The FY2027 Budget Request: What Business and Technology Leaders Need to Know
By Zack Huhn, Co-Founder & National Director, Enterprise Technology Association
Published April 4, 2026 | hello@joineta.org
The White House released its Fiscal Year 2027 budget request on Friday, and the signal it sends to the enterprise technology community is unmistakable: national security is the overwhelming priority, and nearly everything else — including the science, workforce, and innovation infrastructure that powers the U.S. technology ecosystem — is being asked to absorb significant cuts.
This is a messaging document, not a law. Congress will ultimately set spending levels, and recent history tells us lawmakers will push back on the deepest proposed reductions. But for business leaders, economic development organizations, and technology ecosystem builders, this budget reveals the administration’s strategic posture heading into the second half of 2026 — and it demands attention.
Here’s what matters most.
The Headline Numbers
The FY2027 request proposes $1.5 trillion in defense spending, a 42% increase — roughly $445 billion — over FY2026 enacted levels. It is the largest defense budget request in decades, driven substantially by the ongoing U.S.-led military engagement with Iran.
On the other side of the ledger, non-defense discretionary spending would be cut by $73 billion, or 10%. The administration frames this as eliminating waste and returning responsibilities to state and local governments. For the technology and workforce sectors, the downstream effects are where the real story lives.
Science and Research: NSF Faces a 55% Cut
The National Science Foundation — the backbone of federally funded basic research in the non-medical sciences — would receive just $4.0 billion under this request. That represents a cut of approximately $4.8 billion, or nearly 55%, from FY2026 enacted levels.
To put that in perspective: the CHIPS and Science Act authorized $18.9 billion for NSF in FY2027. The request comes in at roughly one-fifth of that authorization.
Within that diminished topline, the budget does maintain designated funding for AI research (~$655 million) and approximately $200 million for NSF Centers programs, including the National AI Research Institutes and Quantum Leap Challenge Institutes.

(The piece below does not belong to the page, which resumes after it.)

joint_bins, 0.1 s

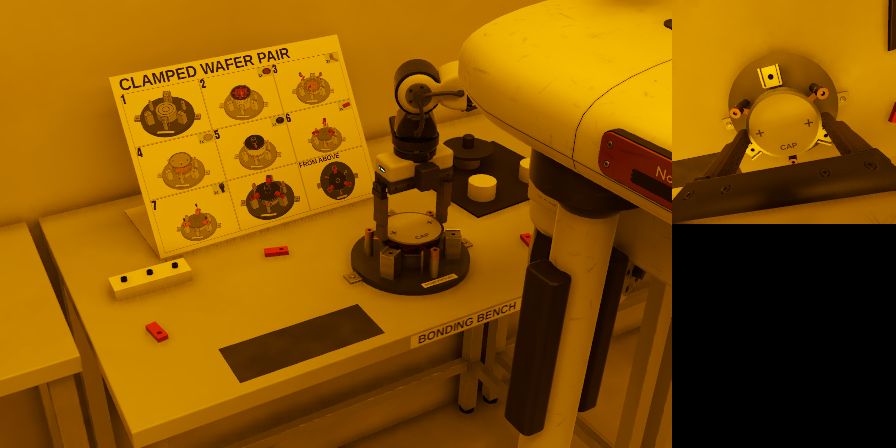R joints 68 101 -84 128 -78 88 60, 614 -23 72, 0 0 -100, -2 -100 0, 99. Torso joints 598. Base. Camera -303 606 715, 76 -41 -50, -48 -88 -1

AI and quantum information science are identified as “Frontier Initiatives” — the administration’s highest strategic priority designation within NSF. But these priorities are operating inside a drastically compressed overall envelope.
For organizations like ETA that work at the intersection of AI education, workforce development, and ecosystem building, this creates a paradox: AI is declared a national priority, but the agency most responsible for translating that priority into research, education, and regional capacity is being asked to do far more with far less.

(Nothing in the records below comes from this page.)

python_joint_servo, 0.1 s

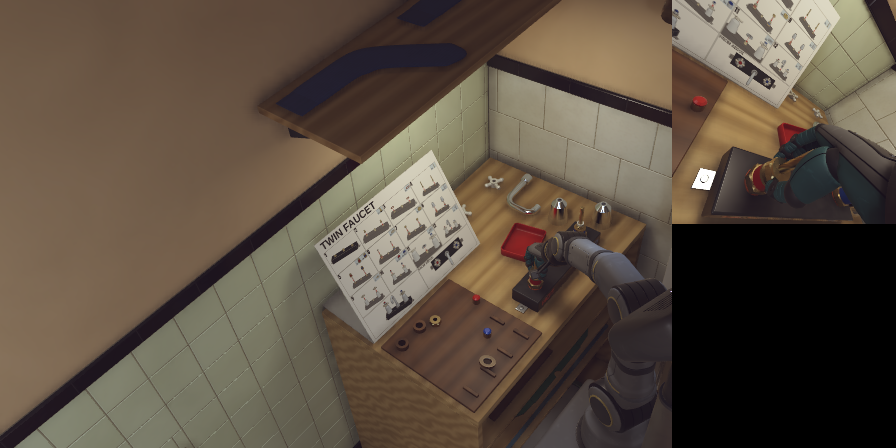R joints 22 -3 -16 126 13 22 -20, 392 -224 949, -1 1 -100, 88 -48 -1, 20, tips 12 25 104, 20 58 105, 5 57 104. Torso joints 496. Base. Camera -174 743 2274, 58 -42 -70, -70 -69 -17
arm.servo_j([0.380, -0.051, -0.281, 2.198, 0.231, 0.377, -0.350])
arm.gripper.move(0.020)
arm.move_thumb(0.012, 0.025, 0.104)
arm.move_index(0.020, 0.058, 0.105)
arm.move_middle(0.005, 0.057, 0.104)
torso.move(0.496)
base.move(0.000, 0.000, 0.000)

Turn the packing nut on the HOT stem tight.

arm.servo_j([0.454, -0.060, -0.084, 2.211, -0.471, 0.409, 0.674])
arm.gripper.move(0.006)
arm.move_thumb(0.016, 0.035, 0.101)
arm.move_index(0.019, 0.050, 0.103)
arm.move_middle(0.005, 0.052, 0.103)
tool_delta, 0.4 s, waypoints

Workforce Development: MASA Returns
The Department of Labor budget again proposes the Make America Skilled Again (MASA) framework — a $3.4 billion consolidated grant that would merge 11 existing workforce development programs into a single block grant to states. Congress rejected this consolidation in FY2026 and provided mostly flat funding instead. The administration is making the case again.
The MASA proposal would fold together Adult Employment and Training Activities, Youth Activities, Dislocated Worker programs, Apprenticeship funding, Indian and Native American Programs, and several others. The stated rationale is flexibility: let states and localities spend workforce dollars where they see the greatest need rather than navigating a fragmented system of formula and competitive grants.

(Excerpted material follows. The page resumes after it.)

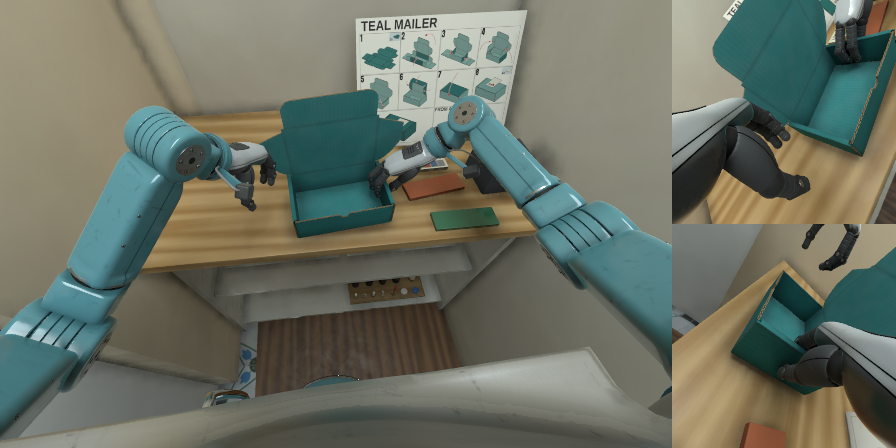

The net effect, however, is a meaningful reduction. Current WIOA Title I funding stands at approximately $5.67 billion. The $3.4 billion MASA proposal represents roughly a 29% cut to the federal workforce development investment.
The budget also again proposes eliminating Job Corps and the Senior Community Service Employment Program, and continues the transfer of the Office of Career, Technical, and Adult Education from the Department of Education to DOL.
One bright spot: the administration continues to support Workforce Pell Grants, which began expanding access to short-term credential programs in July 2026. This aligns with the broader shift toward skills-based pathways and shorter-duration training — a direction ETA has been advocating through our AI Ready programs and National AI Accelerator.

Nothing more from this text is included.